「竜児ー、飾りつけ終わったわよー」
「おう、こっちはもう少しだ」
「それじゃ、盛りつけとか手伝うわね」

 竜児と大河、高校三年生のクリスマスは高須家にてささやかなパーティを。

「ねえ竜児、やっちゃんは?」
「客商売にクリスマスとかは掻き入れ時だからなあ……少し遅くなるかもしれねえって。
 大河は今日はどうなんだ?」
「ママが言うには、朝帰りでも構わないって」
「お、おい……」
「まあそれは冗談だけど、多少遅くなっても大丈夫。
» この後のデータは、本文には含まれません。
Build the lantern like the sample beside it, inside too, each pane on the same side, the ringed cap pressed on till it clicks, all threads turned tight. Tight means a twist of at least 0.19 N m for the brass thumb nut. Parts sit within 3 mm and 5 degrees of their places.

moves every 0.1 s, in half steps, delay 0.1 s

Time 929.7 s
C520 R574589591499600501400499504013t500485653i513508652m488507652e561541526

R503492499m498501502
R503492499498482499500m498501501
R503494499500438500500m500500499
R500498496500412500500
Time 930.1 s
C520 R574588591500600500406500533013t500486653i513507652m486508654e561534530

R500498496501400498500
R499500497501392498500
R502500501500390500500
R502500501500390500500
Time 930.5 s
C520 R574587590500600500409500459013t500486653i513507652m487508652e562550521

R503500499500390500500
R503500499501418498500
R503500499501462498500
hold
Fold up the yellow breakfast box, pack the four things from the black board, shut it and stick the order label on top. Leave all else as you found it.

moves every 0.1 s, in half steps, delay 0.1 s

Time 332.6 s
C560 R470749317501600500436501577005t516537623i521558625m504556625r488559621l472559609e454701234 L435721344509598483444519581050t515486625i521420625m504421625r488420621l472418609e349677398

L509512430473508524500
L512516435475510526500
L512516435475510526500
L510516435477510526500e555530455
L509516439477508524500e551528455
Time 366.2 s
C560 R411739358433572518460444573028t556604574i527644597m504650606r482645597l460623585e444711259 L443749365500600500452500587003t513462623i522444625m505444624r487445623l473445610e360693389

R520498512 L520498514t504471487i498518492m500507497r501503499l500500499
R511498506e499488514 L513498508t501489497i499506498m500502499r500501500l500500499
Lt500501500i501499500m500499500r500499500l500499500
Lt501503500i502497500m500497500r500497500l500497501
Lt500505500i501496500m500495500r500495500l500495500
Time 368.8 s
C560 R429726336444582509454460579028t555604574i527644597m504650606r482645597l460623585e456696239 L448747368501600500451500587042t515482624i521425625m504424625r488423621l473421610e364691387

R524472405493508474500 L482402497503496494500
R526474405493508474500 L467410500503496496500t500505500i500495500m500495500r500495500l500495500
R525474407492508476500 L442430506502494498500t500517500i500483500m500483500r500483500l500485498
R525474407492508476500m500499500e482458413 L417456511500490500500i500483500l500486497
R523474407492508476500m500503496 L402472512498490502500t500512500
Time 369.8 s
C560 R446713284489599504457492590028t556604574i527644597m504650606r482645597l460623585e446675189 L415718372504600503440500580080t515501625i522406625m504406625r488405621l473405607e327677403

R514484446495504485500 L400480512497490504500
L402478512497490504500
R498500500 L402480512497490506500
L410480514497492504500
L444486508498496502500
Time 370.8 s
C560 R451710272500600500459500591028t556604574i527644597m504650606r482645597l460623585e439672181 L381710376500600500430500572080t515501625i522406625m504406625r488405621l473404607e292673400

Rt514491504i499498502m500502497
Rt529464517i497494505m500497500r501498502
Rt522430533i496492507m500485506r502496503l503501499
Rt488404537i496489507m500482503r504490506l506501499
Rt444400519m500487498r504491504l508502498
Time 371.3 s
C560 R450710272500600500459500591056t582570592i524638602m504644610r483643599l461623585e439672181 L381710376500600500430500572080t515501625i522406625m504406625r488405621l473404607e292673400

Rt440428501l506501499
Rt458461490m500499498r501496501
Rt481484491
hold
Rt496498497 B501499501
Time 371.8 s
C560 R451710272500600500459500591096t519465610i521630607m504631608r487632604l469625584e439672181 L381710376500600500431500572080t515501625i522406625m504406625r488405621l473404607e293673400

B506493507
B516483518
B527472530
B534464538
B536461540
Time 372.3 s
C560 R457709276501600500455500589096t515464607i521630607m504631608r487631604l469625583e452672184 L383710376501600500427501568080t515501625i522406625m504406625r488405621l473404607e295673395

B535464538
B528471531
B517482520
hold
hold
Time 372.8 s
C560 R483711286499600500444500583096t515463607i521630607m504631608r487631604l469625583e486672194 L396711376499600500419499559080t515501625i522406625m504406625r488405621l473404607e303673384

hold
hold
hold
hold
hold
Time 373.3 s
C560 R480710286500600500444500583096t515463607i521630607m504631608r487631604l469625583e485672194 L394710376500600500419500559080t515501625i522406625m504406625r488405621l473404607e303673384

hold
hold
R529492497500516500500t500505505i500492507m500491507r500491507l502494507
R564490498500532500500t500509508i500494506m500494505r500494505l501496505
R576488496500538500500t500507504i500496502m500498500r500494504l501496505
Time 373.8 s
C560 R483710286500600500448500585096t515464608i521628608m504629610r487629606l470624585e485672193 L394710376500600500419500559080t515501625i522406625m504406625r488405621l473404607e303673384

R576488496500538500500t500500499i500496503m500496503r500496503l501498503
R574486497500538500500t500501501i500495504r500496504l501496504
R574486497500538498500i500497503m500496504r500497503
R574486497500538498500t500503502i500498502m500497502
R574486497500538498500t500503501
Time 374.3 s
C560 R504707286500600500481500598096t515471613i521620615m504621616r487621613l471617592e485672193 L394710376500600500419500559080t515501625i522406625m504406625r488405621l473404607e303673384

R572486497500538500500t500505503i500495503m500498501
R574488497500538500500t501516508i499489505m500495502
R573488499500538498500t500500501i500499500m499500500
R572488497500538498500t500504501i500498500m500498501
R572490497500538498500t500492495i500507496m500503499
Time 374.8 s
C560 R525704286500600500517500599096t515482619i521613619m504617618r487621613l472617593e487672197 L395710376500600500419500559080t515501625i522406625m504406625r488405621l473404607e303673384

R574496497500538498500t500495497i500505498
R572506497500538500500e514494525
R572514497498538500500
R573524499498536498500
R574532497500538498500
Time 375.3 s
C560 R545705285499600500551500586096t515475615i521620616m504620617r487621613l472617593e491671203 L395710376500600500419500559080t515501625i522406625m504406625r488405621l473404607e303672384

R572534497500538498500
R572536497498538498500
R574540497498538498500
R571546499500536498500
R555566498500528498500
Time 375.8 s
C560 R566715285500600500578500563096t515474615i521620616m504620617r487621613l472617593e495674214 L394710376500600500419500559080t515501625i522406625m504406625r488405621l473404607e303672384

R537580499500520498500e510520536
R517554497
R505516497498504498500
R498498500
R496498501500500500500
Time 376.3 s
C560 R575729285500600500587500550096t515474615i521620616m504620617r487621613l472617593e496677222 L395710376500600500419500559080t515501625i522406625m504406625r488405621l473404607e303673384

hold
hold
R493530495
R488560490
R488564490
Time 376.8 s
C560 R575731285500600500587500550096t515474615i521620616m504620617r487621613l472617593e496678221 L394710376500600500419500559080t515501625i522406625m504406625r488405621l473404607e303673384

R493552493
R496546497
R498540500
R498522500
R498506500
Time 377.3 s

でも、帰りはちゃんと送ってね?」
「おう、それはまかせとけ」

「ところで大河、本当に学校のパーティには行かなくていいのか?お前、去年はさっさと帰っちまったじゃねえか」
「そりゃ、みんなで賑やかにってのも嫌いじゃないけど……」
 大河は一旦立ちあがって、竜児の隣に座りなおす。
「こうやって恋人と二人きりのクリスマスの方がずっといいに決まってるじゃない」
「お、おう」
「大体、去年っていえば竜児だって早々にパーティ抜け出したんじゃないのよ」
「そりゃ、誰かさんが盛り上げるだけ盛り上げたくせに自分では全然楽しまないうちに居なくなっちまったからな」
「そうやっておせっかいなことして、失恋して、あげくにインフルエンザで倒れて……あらやだ、よく考えるととっても悲惨」
「俺はおせっかいだったとは思ってねえぞ。それに櫛枝の事は、今となっては良い……とは流石に言えねえけど、まあ思い出だ」
「思い出、か……今考えると色々あったわよねえ……」
「ああ、あの頃は特に……つらい事や苦しい事や……多かったよな」
「でもまあ、終わり良ければ全て良し、よね」
「終わりじゃねえだろ」
「え?」
「俺達は、まだまだ始まったばっかりで……これから先、弱気になったり負けそうになったりする事も沢山あって……
 それを乗り越えて、嬉しい事や楽しい事を積み重ねて、幸せになっていくんじゃねえかな」
「……なによ、今はまだ幸せじゃないっていうの?」
「そうじゃねえ」
 竜児は苦笑しながら大河の肩を抱く。
「もちろん今だって幸せだけどよ。俺達はもっともっと幸せになっていくんだ。一生かけて」
「……一生?」
 大河は竜児の胸板に体重を預けながら、竜児の顔を見上げる。
「ああ、一生だ」
 言って竜児は大河に軽い口づけを。